Aim: The study investigates whether early dynamic PET/CT (edPET/CT) using 18F-fluorodeoxyglucose (FDG) discriminates between affected versus non-affected sites in patients with complicated, protracted fracture healing and suspected COM in the lower extremities.
Patients, methods: In nine consecutive patients (1 woman, 8 men; age 54 ± 13 years), before standard late FDG-PET/CT, altogether 10 edFDG-PET/CT examinations were performed in list mode over 5 min starting with radiopharmaceutical injection. Eight consecutive time intervals (frames), four 15-s, then four 60-s, were reconstructed. For every patient, several volumes-of-interest were selected. To measure early FDG influx and accumulation, maximum and mean ed standardized uptake values (respectively, edSUVmax, edSUVmean) were calculated in each volume-of-interest during each frame. Results were compared between affected and non-affected (contralateral) bone.

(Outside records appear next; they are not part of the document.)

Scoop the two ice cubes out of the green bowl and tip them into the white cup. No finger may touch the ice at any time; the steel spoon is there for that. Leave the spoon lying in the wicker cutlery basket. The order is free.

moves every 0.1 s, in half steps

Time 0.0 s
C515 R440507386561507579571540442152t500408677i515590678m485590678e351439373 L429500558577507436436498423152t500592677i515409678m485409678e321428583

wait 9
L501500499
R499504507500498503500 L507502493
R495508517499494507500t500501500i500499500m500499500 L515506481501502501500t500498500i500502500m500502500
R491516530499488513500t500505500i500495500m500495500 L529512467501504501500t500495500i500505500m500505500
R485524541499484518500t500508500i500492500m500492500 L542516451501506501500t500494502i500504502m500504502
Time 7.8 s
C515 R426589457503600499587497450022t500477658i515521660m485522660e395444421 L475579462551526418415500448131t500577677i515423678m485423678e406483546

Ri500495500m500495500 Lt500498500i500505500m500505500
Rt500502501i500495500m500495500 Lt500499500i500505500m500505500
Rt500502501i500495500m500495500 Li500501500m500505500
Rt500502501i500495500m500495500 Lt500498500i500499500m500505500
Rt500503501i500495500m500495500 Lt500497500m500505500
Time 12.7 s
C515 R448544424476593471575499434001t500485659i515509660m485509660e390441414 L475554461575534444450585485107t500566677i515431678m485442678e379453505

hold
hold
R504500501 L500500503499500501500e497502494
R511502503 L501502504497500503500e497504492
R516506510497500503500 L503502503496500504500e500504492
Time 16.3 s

Results: Starting in the 31-45s frame, the affected bone area showed significantly higher edSUVmax and edSUVmean than did the healthy contralateral region. In conventional PET/CT, affected bone areas also significantly differed from non-affected contralateral regions.
Conclusion: This pilot study suggests that edFDG-PET may offer a less time consuming add on to standard FDG-PET/CT while being equally accurate. The results should be validated prospectively in larger trials.
Keywords: 18F-fluorodeoxyglucose; Positron emission tomography; chronic osteomyelitis; computed tomography; diagnosis; early dynamic positron emission tomography; list mode.